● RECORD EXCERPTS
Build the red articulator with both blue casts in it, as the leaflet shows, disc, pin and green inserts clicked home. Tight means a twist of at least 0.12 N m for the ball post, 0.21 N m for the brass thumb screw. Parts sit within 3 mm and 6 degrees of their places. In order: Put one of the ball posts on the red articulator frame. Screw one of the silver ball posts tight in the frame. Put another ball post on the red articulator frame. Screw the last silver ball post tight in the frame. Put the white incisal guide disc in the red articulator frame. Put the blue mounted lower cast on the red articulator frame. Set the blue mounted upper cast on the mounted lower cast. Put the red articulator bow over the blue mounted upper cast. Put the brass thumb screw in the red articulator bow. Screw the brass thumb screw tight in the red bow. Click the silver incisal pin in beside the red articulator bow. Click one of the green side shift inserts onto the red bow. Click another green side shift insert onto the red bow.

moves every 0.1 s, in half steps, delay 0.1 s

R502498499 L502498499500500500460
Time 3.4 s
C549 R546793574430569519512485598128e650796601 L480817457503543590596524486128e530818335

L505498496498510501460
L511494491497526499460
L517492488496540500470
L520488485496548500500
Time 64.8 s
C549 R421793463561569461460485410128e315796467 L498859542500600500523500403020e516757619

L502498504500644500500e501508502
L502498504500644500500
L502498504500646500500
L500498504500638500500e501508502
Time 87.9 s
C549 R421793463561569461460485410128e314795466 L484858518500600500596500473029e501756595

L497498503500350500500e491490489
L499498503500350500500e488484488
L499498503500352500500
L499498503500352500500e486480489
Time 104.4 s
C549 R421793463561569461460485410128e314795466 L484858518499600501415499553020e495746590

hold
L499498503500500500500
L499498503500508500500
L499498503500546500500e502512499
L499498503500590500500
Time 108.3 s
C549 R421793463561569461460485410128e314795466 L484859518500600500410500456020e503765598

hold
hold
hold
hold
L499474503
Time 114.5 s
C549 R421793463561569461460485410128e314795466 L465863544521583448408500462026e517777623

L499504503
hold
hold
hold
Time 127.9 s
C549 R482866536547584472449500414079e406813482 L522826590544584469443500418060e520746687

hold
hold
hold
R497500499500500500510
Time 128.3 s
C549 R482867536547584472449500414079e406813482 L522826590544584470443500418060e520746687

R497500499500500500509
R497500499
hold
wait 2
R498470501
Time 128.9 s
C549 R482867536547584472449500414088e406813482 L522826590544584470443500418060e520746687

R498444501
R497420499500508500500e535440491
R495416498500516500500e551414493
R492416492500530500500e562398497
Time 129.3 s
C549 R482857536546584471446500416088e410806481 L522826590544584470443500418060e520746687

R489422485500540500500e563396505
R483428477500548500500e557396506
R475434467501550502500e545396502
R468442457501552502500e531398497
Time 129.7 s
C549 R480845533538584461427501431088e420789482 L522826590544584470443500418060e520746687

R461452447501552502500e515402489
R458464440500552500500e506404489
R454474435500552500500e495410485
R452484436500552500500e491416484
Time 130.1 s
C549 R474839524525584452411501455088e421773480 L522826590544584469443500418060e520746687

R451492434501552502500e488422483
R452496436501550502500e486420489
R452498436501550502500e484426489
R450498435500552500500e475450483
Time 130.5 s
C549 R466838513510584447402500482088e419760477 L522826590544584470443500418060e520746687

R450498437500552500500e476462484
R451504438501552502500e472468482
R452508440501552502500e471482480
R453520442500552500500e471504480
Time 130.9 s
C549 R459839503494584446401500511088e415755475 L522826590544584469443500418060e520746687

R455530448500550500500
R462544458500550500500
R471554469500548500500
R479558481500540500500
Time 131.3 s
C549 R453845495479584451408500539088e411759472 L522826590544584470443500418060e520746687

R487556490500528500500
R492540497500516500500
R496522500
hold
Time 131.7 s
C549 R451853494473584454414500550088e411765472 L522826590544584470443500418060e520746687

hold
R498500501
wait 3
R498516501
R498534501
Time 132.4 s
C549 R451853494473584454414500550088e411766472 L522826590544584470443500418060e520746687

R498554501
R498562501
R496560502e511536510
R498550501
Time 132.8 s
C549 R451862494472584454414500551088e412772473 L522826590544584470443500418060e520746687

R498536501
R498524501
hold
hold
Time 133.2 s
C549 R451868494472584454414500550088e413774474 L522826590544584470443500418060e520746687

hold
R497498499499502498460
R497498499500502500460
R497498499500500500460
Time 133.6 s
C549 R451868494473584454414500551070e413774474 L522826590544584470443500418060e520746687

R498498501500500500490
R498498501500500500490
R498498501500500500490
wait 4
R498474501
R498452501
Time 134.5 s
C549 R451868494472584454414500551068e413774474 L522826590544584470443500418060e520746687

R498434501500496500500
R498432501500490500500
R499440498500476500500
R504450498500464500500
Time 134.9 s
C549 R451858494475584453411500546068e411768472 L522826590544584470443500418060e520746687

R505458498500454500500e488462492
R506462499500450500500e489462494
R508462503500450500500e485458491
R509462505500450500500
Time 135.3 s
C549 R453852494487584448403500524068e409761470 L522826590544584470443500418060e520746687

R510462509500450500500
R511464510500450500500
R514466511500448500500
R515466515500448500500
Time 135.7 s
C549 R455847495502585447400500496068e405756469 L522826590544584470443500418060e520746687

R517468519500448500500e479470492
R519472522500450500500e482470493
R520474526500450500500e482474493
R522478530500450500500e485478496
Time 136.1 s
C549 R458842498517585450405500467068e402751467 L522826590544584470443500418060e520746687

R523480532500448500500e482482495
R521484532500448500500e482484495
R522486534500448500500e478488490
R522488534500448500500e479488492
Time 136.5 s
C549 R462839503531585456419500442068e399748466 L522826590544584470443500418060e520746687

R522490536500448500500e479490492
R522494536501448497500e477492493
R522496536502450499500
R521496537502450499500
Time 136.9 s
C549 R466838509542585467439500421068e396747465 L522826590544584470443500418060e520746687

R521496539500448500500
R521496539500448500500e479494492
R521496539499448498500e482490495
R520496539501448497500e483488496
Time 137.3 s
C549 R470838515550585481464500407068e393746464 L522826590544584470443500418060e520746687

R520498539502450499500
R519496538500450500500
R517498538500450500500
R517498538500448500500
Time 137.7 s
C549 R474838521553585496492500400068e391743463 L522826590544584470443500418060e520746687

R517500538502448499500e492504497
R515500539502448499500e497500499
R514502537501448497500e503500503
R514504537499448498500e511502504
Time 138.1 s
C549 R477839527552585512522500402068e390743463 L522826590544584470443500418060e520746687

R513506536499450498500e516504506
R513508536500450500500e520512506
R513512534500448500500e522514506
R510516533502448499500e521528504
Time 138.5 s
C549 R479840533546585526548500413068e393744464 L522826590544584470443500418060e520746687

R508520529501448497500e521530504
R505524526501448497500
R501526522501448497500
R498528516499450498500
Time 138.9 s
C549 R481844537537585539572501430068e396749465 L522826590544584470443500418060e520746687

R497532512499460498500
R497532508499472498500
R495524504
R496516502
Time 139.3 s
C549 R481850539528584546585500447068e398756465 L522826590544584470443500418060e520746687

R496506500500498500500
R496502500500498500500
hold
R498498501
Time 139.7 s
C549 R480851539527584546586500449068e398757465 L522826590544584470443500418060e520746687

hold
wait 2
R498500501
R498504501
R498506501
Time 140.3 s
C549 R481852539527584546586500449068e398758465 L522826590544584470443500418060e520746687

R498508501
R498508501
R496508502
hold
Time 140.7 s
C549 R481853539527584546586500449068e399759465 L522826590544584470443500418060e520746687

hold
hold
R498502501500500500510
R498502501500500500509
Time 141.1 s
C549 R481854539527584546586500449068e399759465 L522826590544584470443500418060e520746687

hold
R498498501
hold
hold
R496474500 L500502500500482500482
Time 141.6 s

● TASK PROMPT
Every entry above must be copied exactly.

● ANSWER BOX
Build the red articulator with both blue casts in it, as the leaflet shows, disc, pin and green inserts clicked home. Tight means a twist of at least 0.12 N m for the ball post, 0.21 N m for the brass thumb screw. Parts sit within 3 mm and 6 degrees of their places. In order: Put one of the ball posts on the red articulator frame. Screw one of the silver ball posts tight in the frame. Put another ball post on the red articulator frame. Screw the last silver ball post tight in the frame. Put the white incisal guide disc in the red articulator frame. Put the blue mounted lower cast on the red articulator frame. Set the blue mounted upper cast on the mounted lower cast. Put the red articulator bow over the blue mounted upper cast. Put the brass thumb screw in the red articulator bow. Screw the brass thumb screw tight in the red bow. Click the silver incisal pin in beside the red articulator bow. Click one of the green side shift inserts onto the red bow. Click another green side shift insert onto the red bow.

moves every 0.1 s, in half steps, delay 0.1 s

R502498499 L502498499500500500460
Time 3.4 s
C549 R546793574430569519512485598128e650796601 L480817457503543590596524486128e530818335

L505498496498510501460
L511494491497526499460
L517492488496540500470
L520488485496548500500
Time 64.8 s
C549 R421793463561569461460485410128e315796467 L498859542500600500523500403020e516757619

L502498504500644500500e501508502
L502498504500644500500
L502498504500646500500
L500498504500638500500e501508502
Time 87.9 s
C549 R421793463561569461460485410128e314795466 L484858518500600500596500473029e501756595

L497498503500350500500e491490489
L499498503500350500500e488484488
L499498503500352500500
L499498503500352500500e486480489
Time 104.4 s
C549 R421793463561569461460485410128e314795466 L484858518499600501415499553020e495746590

hold
L499498503500500500500
L499498503500508500500
L499498503500546500500e502512499
L499498503500590500500
Time 108.3 s
C549 R421793463561569461460485410128e314795466 L484859518500600500410500456020e503765598

hold
hold
hold
hold
L499474503
Time 114.5 s
C549 R421793463561569461460485410128e314795466 L465863544521583448408500462026e517777623

L499504503
hold
hold
hold
Time 127.9 s
C549 R482866536547584472449500414079e406813482 L522826590544584469443500418060e520746687

hold
hold
hold
R497500499500500500510
Time 128.3 s
C549 R482867536547584472449500414079e406813482 L522826590544584470443500418060e520746687

R497500499500500500509
R497500499
hold
wait 2
R498470501
Time 128.9 s
C549 R482867536547584472449500414088e406813482 L522826590544584470443500418060e520746687

R498444501
R497420499500508500500e535440491
R495416498500516500500e551414493
R492416492500530500500e562398497
Time 129.3 s
C549 R482857536546584471446500416088e410806481 L522826590544584470443500418060e520746687

R489422485500540500500e563396505
R483428477500548500500e557396506
R475434467501550502500e545396502
R468442457501552502500e531398497
Time 129.7 s
C549 R480845533538584461427501431088e420789482 L522826590544584470443500418060e520746687

R461452447501552502500e515402489
R458464440500552500500e506404489
R454474435500552500500e495410485
R452484436500552500500e491416484
Time 130.1 s
C549 R474839524525584452411501455088e421773480 L522826590544584469443500418060e520746687

R451492434501552502500e488422483
R452496436501550502500e486420489
R452498436501550502500e484426489
R450498435500552500500e475450483
Time 130.5 s
C549 R466838513510584447402500482088e419760477 L522826590544584470443500418060e520746687

R450498437500552500500e476462484
R451504438501552502500e472468482
R452508440501552502500e471482480
R453520442500552500500e471504480
Time 130.9 s
C549 R459839503494584446401500511088e415755475 L522826590544584469443500418060e520746687

R455530448500550500500
R462544458500550500500
R471554469500548500500
R479558481500540500500
Time 131.3 s
C549 R453845495479584451408500539088e411759472 L522826590544584470443500418060e520746687

R487556490500528500500
R492540497500516500500
R496522500
hold
Time 131.7 s
C549 R451853494473584454414500550088e411765472 L522826590544584470443500418060e520746687

hold
R498500501
wait 3
R498516501
R498534501
Time 132.4 s
C549 R451853494473584454414500550088e411766472 L522826590544584470443500418060e520746687

R498554501
R498562501
R496560502e511536510
R498550501
Time 132.8 s
C549 R451862494472584454414500551088e412772473 L522826590544584470443500418060e520746687

R498536501
R498524501
hold
hold
Time 133.2 s
C549 R451868494472584454414500550088e413774474 L522826590544584470443500418060e520746687

hold
R497498499499502498460
R497498499500502500460
R497498499500500500460
Time 133.6 s
C549 R451868494473584454414500551070e413774474 L522826590544584470443500418060e520746687

R498498501500500500490
R498498501500500500490
R498498501500500500490
wait 4
R498474501
R498452501
Time 134.5 s
C549 R451868494472584454414500551068e413774474 L522826590544584470443500418060e520746687

R498434501500496500500
R498432501500490500500
R499440498500476500500
R504450498500464500500
Time 134.9 s
C549 R451858494475584453411500546068e411768472 L522826590544584470443500418060e520746687

R505458498500454500500e488462492
R506462499500450500500e489462494
R508462503500450500500e485458491
R509462505500450500500
Time 135.3 s
C549 R453852494487584448403500524068e409761470 L522826590544584470443500418060e520746687

R510462509500450500500
R511464510500450500500
R514466511500448500500
R515466515500448500500
Time 135.7 s
C549 R455847495502585447400500496068e405756469 L522826590544584470443500418060e520746687

R517468519500448500500e479470492
R519472522500450500500e482470493
R520474526500450500500e482474493
R522478530500450500500e485478496
Time 136.1 s
C549 R458842498517585450405500467068e402751467 L522826590544584470443500418060e520746687

R523480532500448500500e482482495
R521484532500448500500e482484495
R522486534500448500500e478488490
R522488534500448500500e479488492
Time 136.5 s
C549 R462839503531585456419500442068e399748466 L522826590544584470443500418060e520746687

R522490536500448500500e479490492
R522494536501448497500e477492493
R522496536502450499500
R521496537502450499500
Time 136.9 s
C549 R466838509542585467439500421068e396747465 L522826590544584470443500418060e520746687

R521496539500448500500
R521496539500448500500e479494492
R521496539499448498500e482490495
R520496539501448497500e483488496
Time 137.3 s
C549 R470838515550585481464500407068e393746464 L522826590544584470443500418060e520746687

R520498539502450499500
R519496538500450500500
R517498538500450500500
R517498538500448500500
Time 137.7 s
C549 R474838521553585496492500400068e391743463 L522826590544584470443500418060e520746687

R517500538502448499500e492504497
R515500539502448499500e497500499
R514502537501448497500e503500503
R514504537499448498500e511502504
Time 138.1 s
C549 R477839527552585512522500402068e390743463 L522826590544584470443500418060e520746687

R513506536499450498500e516504506
R513508536500450500500e520512506
R513512534500448500500e522514506
R510516533502448499500e521528504
Time 138.5 s
C549 R479840533546585526548500413068e393744464 L522826590544584470443500418060e520746687

R508520529501448497500e521530504
R505524526501448497500
R501526522501448497500
R498528516499450498500
Time 138.9 s
C549 R481844537537585539572501430068e396749465 L522826590544584470443500418060e520746687

R497532512499460498500
R497532508499472498500
R495524504
R496516502
Time 139.3 s
C549 R481850539528584546585500447068e398756465 L522826590544584470443500418060e520746687

R496506500500498500500
R496502500500498500500
hold
R498498501
Time 139.7 s
C549 R480851539527584546586500449068e398757465 L522826590544584470443500418060e520746687

hold
wait 2
R498500501
R498504501
R498506501
Time 140.3 s
C549 R481852539527584546586500449068e398758465 L522826590544584470443500418060e520746687

R498508501
R498508501
R496508502
hold
Time 140.7 s
C549 R481853539527584546586500449068e399759465 L522826590544584470443500418060e520746687

hold
hold
R498502501500500500510
R498502501500500500509
Time 141.1 s
C549 R481854539527584546586500449068e399759465 L522826590544584470443500418060e520746687

hold
R498498501
hold
hold
R496474500 L500502500500482500482
Time 141.6 s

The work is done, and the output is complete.